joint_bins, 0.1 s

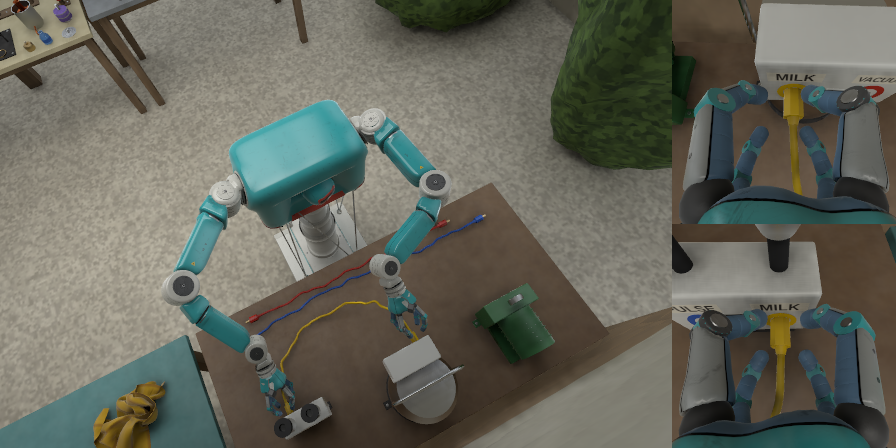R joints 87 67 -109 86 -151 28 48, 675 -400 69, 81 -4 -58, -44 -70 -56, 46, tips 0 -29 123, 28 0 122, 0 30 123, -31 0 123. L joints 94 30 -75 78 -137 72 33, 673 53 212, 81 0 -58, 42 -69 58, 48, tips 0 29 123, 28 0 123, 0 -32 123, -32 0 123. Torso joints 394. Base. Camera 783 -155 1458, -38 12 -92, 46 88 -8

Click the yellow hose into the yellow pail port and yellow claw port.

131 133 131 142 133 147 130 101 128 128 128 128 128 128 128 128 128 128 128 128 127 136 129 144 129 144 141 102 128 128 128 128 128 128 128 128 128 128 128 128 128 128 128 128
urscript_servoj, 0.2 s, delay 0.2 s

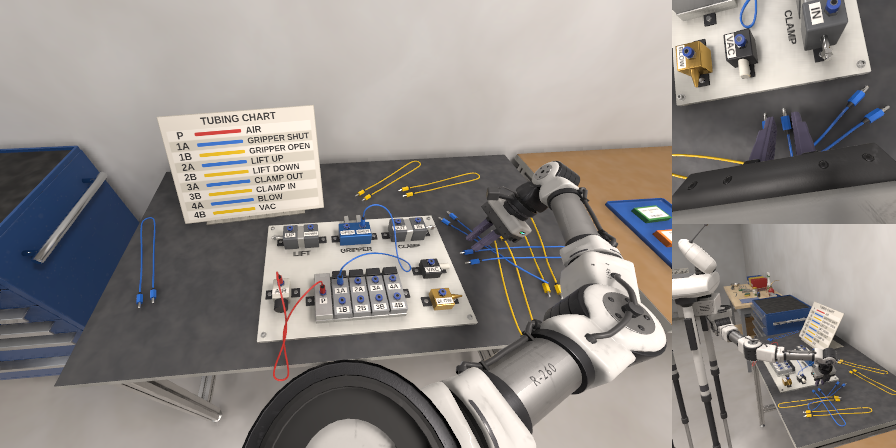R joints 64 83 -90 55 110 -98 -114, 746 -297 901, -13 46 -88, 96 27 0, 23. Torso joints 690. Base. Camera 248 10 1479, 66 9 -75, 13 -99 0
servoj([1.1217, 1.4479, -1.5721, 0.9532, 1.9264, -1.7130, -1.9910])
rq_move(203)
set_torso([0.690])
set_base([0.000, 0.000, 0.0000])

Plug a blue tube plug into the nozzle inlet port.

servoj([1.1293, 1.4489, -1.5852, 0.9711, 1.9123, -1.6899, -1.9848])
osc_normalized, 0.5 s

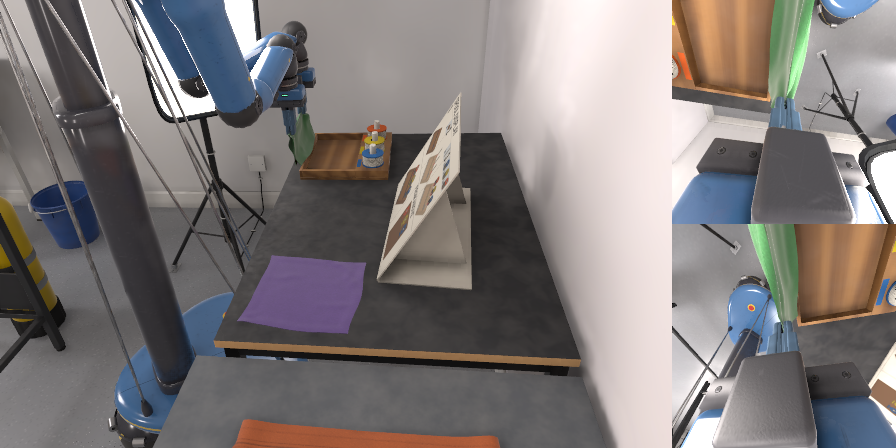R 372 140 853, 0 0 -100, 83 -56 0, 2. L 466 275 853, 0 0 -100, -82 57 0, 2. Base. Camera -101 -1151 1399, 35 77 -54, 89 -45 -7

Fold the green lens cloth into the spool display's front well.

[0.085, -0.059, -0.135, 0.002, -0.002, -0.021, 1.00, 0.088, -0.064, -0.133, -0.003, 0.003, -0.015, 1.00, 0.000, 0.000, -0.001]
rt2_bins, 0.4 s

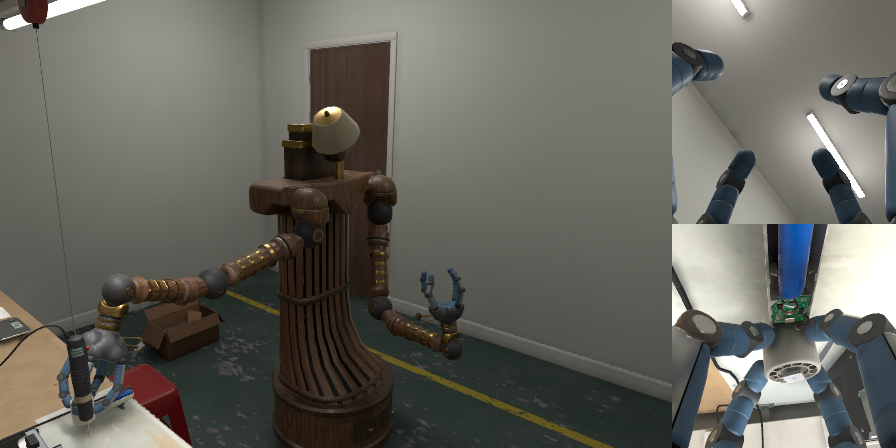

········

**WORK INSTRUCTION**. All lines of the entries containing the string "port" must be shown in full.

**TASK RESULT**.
Click the yellow hose into the yellow pail port and yellow claw port.
Plug a blue tube plug into the nozzle inlet port.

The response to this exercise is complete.